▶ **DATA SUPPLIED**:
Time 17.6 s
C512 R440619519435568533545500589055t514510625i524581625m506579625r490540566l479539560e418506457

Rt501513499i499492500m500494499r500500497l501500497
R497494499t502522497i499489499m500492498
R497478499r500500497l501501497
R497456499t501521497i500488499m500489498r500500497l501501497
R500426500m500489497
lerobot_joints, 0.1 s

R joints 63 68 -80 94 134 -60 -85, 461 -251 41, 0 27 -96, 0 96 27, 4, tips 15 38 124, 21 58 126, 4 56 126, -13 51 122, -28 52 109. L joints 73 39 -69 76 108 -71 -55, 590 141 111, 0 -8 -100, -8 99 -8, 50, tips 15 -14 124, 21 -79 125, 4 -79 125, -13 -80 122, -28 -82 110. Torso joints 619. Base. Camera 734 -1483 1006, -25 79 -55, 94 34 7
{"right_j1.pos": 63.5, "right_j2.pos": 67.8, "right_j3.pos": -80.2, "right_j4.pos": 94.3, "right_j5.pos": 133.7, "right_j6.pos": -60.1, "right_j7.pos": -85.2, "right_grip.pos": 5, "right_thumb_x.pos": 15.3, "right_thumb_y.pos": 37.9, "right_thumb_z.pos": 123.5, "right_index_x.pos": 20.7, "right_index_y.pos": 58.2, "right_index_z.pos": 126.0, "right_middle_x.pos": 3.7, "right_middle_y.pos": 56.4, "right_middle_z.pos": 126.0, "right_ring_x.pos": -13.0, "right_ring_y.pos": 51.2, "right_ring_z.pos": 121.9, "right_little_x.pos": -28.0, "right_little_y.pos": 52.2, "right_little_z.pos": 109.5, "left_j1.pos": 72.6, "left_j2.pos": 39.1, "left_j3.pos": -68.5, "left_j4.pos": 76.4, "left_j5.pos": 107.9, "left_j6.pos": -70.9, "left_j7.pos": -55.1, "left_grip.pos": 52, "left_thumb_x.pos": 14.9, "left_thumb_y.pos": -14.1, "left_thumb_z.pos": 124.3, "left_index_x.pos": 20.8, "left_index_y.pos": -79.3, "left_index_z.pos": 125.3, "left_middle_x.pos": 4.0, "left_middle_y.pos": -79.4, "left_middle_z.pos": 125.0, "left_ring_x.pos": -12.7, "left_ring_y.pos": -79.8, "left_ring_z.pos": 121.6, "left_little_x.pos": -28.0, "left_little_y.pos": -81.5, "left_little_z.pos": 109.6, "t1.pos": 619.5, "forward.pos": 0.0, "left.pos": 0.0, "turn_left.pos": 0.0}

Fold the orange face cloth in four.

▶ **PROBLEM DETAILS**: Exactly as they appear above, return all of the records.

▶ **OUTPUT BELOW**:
Time 17.6 s
C512 R440619519435568533545500589055t514510625i524581625m506579625r490540566l479539560e418506457

Rt501513499i499492500m500494499r500500497l501500497
R497494499t502522497i499489499m500492498
R497478499r500500497l501501497
R497456499t501521497i500488499m500489498r500500497l501501497
R500426500m500489497
lerobot_joints, 0.1 s

R joints 63 68 -80 94 134 -60 -85, 461 -251 41, 0 27 -96, 0 96 27, 4, tips 15 38 124, 21 58 126, 4 56 126, -13 51 122, -28 52 109. L joints 73 39 -69 76 108 -71 -55, 590 141 111, 0 -8 -100, -8 99 -8, 50, tips 15 -14 124, 21 -79 125, 4 -79 125, -13 -80 122, -28 -82 110. Torso joints 619. Base. Camera 734 -1483 1006, -25 79 -55, 94 34 7
{"right_j1.pos": 63.5, "right_j2.pos": 67.8, "right_j3.pos": -80.2, "right_j4.pos": 94.3, "right_j5.pos": 133.7, "right_j6.pos": -60.1, "right_j7.pos": -85.2, "right_grip.pos": 5, "right_thumb_x.pos": 15.3, "right_thumb_y.pos": 37.9, "right_thumb_z.pos": 123.5, "right_index_x.pos": 20.7, "right_index_y.pos": 58.2, "right_index_z.pos": 126.0, "right_middle_x.pos": 3.7, "right_middle_y.pos": 56.4, "right_middle_z.pos": 126.0, "right_ring_x.pos": -13.0, "right_ring_y.pos": 51.2, "right_ring_z.pos": 121.9, "right_little_x.pos": -28.0, "right_little_y.pos": 52.2, "right_little_z.pos": 109.5, "left_j1.pos": 72.6, "left_j2.pos": 39.1, "left_j3.pos": -68.5, "left_j4.pos": 76.4, "left_j5.pos": 107.9, "left_j6.pos": -70.9, "left_j7.pos": -55.1, "left_grip.pos": 52, "left_thumb_x.pos": 14.9, "left_thumb_y.pos": -14.1, "left_thumb_z.pos": 124.3, "left_index_x.pos": 20.8, "left_index_y.pos": -79.3, "left_index_z.pos": 125.3, "left_middle_x.pos": 4.0, "left_middle_y.pos": -79.4, "left_middle_z.pos": 125.0, "left_ring_x.pos": -12.7, "left_ring_y.pos": -79.8, "left_ring_z.pos": 121.6, "left_little_x.pos": -28.0, "left_little_y.pos": -81.5, "left_little_z.pos": 109.6, "t1.pos": 619.5, "forward.pos": 0.0, "left.pos": 0.0, "turn_left.pos": 0.0}

Fold the orange face cloth in four.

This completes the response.